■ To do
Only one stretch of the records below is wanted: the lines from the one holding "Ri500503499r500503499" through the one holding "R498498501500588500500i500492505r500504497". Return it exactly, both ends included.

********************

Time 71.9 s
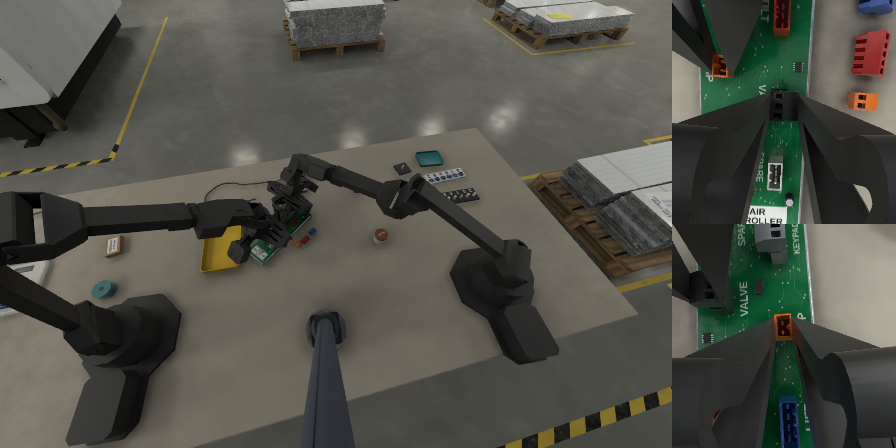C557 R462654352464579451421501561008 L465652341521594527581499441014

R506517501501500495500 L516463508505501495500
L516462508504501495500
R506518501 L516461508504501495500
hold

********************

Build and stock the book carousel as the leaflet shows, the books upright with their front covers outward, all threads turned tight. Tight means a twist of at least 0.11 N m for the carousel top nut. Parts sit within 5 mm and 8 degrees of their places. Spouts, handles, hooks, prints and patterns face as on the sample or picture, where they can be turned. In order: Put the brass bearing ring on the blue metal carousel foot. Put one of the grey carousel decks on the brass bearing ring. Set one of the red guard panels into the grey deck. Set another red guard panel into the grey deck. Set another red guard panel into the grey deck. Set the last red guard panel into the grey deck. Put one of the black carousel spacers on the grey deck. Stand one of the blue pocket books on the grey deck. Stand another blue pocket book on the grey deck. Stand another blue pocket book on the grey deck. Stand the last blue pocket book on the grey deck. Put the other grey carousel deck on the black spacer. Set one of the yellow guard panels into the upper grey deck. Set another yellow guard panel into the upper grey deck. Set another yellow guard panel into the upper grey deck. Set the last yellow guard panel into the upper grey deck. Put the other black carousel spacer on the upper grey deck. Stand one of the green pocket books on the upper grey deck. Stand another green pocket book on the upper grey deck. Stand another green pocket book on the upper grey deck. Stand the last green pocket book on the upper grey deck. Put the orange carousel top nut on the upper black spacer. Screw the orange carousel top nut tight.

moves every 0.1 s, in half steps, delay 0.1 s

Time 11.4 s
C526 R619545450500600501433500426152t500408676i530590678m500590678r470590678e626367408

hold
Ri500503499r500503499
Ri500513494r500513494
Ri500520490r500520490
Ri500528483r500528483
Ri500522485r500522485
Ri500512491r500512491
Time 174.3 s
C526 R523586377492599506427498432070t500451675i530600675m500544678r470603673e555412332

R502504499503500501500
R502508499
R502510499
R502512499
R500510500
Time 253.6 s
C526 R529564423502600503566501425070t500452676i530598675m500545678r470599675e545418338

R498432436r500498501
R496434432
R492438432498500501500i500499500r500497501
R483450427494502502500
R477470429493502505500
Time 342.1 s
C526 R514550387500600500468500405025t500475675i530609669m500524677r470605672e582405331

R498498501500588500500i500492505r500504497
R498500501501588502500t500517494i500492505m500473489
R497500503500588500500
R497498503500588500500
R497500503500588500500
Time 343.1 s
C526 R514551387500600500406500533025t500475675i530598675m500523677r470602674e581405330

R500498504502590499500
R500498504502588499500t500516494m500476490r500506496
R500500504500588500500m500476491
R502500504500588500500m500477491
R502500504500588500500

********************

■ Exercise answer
Ri500503499r500503499
Ri500513494r500513494
Ri500520490r500520490
Ri500528483r500528483
Ri500522485r500522485
Ri500512491r500512491
Time 174.3 s
C526 R523586377492599506427498432070t500451675i530600675m500544678r470603673e555412332

R502504499503500501500
R502508499
R502510499
R502512499
R500510500
Time 253.6 s
C526 R529564423502600503566501425070t500452676i530598675m500545678r470599675e545418338

R498432436r500498501
R496434432
R492438432498500501500i500499500r500497501
R483450427494502502500
R477470429493502505500
Time 342.1 s
C526 R514550387500600500468500405025t500475675i530609669m500524677r470605672e582405331

R498498501500588500500i500492505r500504497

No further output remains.